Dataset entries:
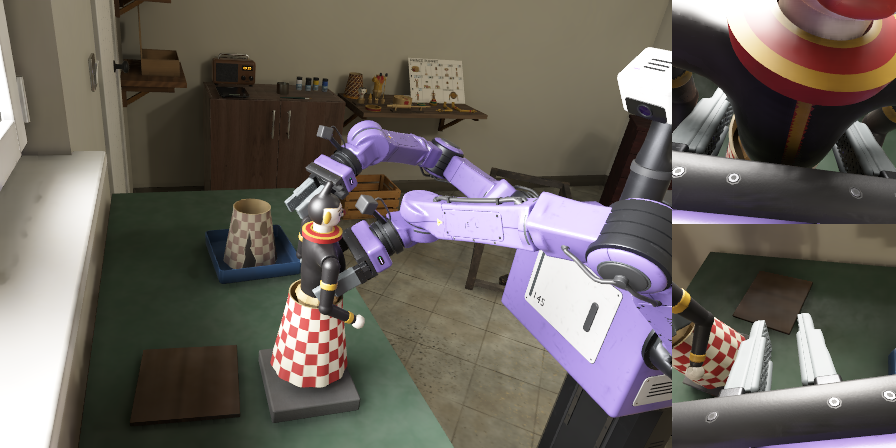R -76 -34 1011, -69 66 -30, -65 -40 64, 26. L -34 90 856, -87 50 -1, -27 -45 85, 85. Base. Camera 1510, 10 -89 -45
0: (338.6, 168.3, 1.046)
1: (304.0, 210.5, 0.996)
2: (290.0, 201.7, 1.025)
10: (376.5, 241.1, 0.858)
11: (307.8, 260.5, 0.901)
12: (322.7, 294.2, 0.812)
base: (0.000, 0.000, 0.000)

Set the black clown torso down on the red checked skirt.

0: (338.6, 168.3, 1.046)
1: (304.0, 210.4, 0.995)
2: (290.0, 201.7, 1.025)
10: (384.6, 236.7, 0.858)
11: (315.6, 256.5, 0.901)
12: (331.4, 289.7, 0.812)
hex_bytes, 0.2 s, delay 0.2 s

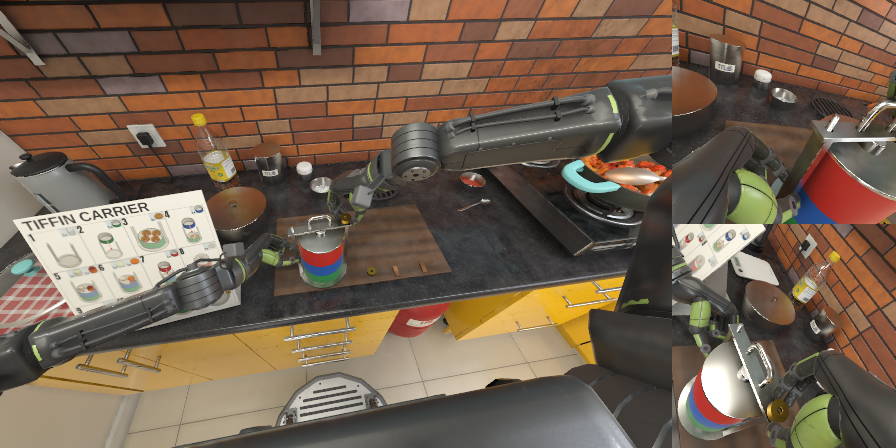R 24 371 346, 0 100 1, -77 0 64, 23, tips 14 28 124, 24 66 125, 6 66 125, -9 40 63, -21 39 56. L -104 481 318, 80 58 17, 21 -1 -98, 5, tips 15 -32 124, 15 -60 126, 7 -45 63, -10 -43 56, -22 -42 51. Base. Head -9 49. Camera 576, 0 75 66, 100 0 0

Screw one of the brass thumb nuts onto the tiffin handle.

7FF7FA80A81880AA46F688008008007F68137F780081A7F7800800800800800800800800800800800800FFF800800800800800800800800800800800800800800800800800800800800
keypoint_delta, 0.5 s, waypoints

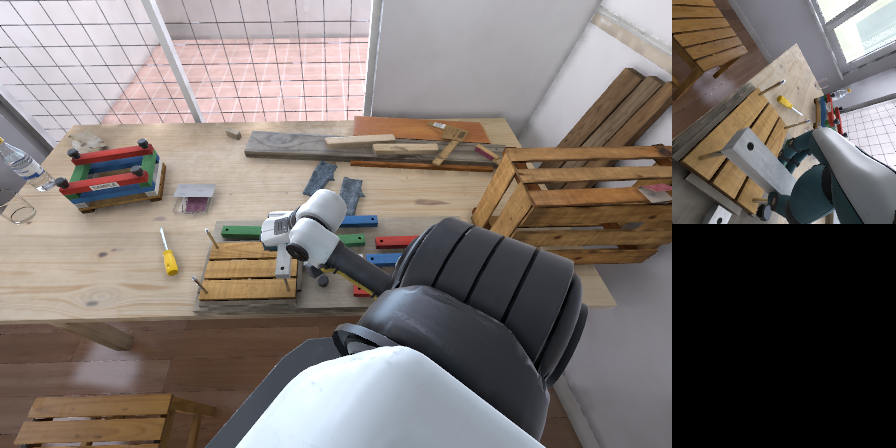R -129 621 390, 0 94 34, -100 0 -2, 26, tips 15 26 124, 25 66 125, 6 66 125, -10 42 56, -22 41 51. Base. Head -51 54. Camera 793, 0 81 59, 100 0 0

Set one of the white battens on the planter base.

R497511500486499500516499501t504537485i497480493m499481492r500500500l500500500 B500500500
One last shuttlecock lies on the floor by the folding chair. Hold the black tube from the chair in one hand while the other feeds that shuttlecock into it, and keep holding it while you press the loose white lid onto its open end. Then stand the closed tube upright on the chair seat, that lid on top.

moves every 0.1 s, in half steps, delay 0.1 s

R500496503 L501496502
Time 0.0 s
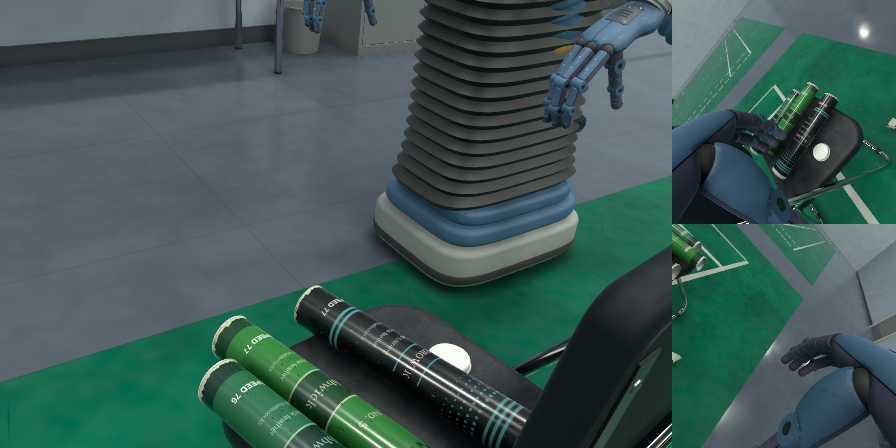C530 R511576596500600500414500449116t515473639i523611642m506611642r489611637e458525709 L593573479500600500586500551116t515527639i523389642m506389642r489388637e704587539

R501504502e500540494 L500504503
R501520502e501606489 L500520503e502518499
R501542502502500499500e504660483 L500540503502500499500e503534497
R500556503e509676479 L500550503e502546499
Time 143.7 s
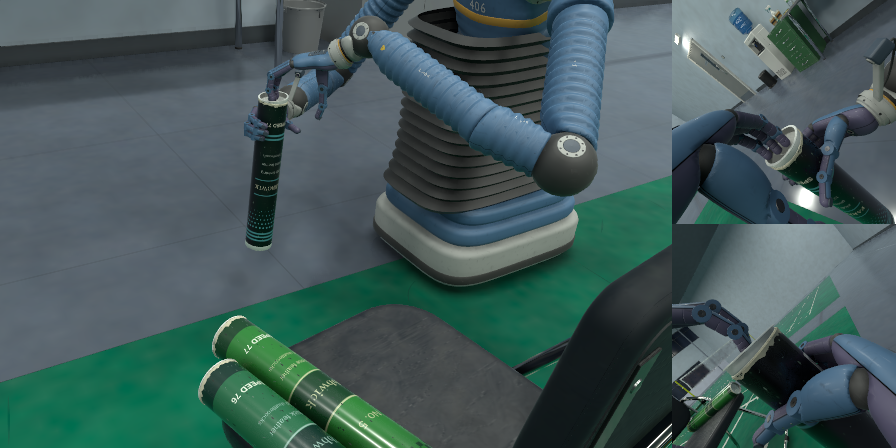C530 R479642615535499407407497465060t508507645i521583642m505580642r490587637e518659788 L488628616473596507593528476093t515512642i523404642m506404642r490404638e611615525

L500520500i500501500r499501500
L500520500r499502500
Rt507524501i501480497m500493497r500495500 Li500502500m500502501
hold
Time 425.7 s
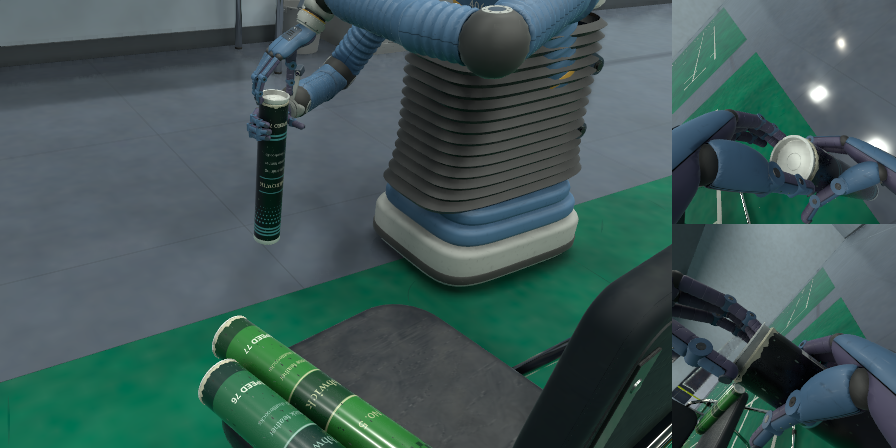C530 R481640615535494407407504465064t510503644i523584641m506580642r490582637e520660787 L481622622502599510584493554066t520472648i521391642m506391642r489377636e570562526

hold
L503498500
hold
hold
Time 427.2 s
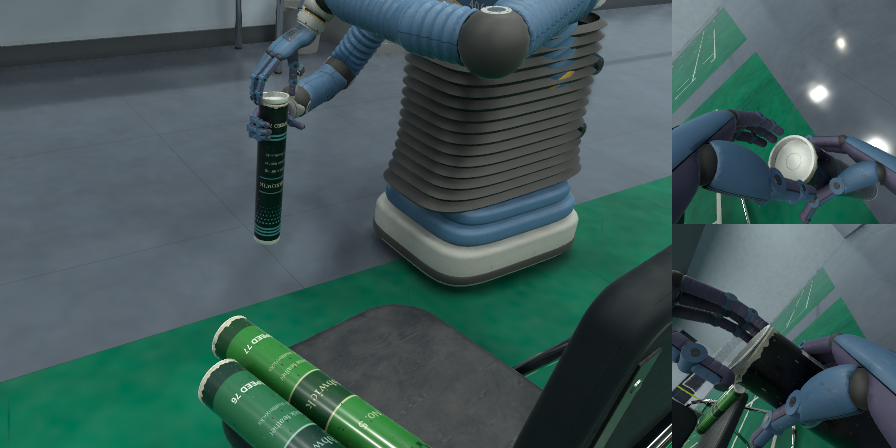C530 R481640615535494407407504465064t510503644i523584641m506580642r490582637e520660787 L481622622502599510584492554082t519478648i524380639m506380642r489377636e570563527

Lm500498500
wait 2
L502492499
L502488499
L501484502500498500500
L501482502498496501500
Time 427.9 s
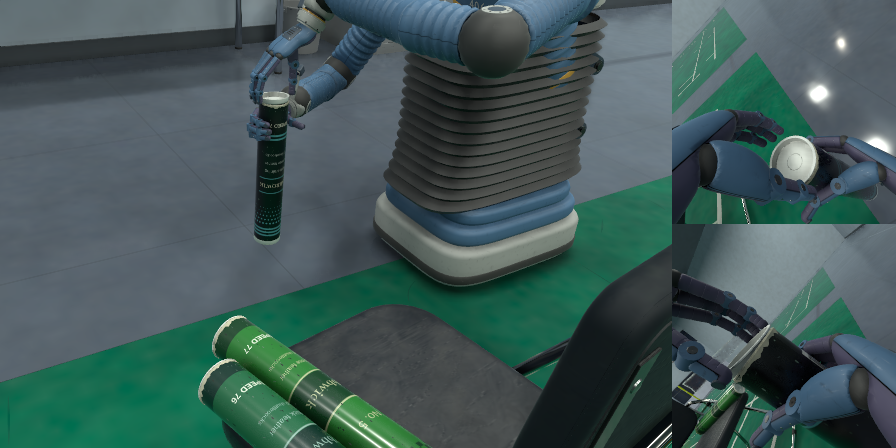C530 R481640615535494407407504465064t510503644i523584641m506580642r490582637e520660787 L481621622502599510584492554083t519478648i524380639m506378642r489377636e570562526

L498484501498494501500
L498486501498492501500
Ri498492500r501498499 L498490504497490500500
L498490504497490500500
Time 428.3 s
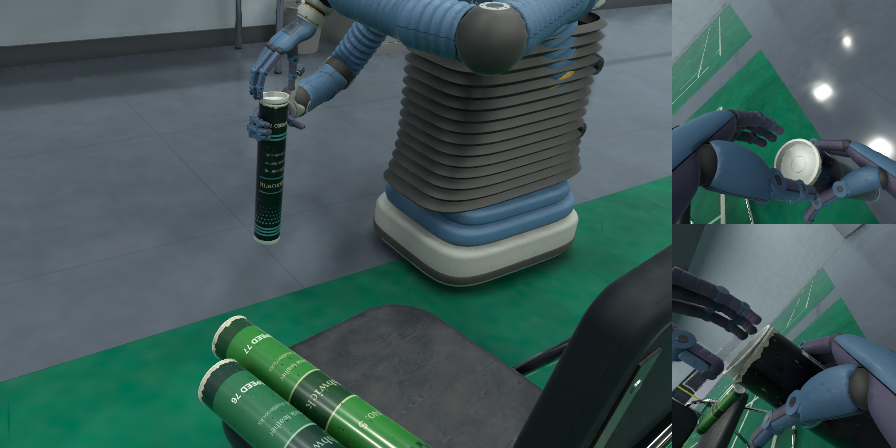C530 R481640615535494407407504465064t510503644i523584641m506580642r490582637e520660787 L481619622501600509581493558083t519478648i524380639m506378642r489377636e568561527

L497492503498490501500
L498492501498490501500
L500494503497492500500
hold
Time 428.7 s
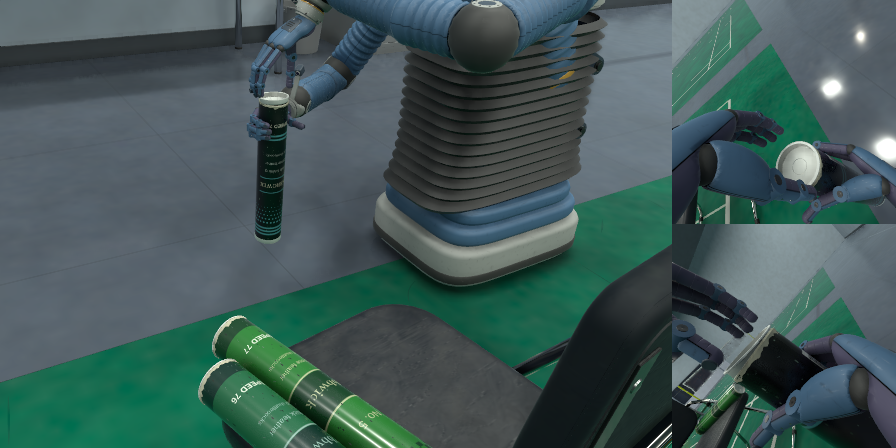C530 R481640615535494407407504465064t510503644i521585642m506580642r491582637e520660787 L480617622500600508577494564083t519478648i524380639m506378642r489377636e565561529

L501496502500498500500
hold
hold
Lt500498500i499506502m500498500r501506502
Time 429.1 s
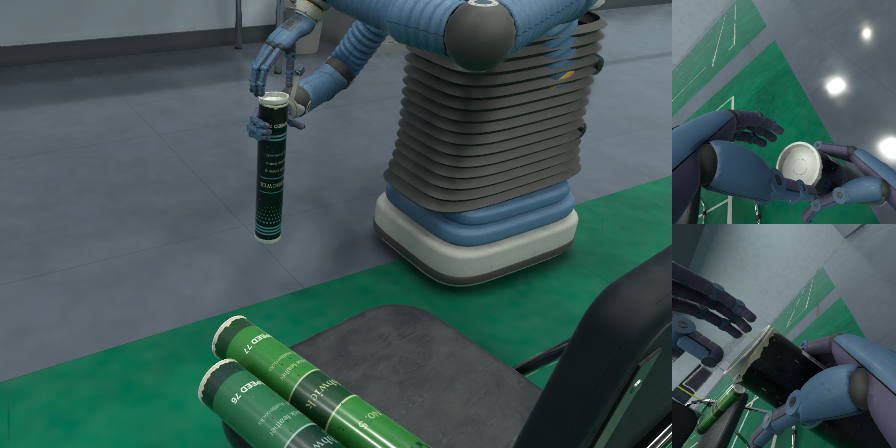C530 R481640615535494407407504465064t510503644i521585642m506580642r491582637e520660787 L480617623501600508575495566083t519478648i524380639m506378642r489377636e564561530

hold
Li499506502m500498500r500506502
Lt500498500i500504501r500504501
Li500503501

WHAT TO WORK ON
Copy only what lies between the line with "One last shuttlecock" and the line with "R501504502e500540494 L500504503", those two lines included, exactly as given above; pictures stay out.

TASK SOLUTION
One last shuttlecock lies on the floor by the folding chair. Hold the black tube from the chair in one hand while the other feeds that shuttlecock into it, and keep holding it while you press the loose white lid onto its open end. Then stand the closed tube upright on the chair seat, that lid on top.

moves every 0.1 s, in half steps, delay 0.1 s

R500496503 L501496502
Time 0.0 s
C530 R511576596500600500414500449116t515473639i523611642m506611642r489611637e458525709 L593573479500600500586500551116t515527639i523389642m506389642r489388637e704587539

R501504502e500540494 L500504503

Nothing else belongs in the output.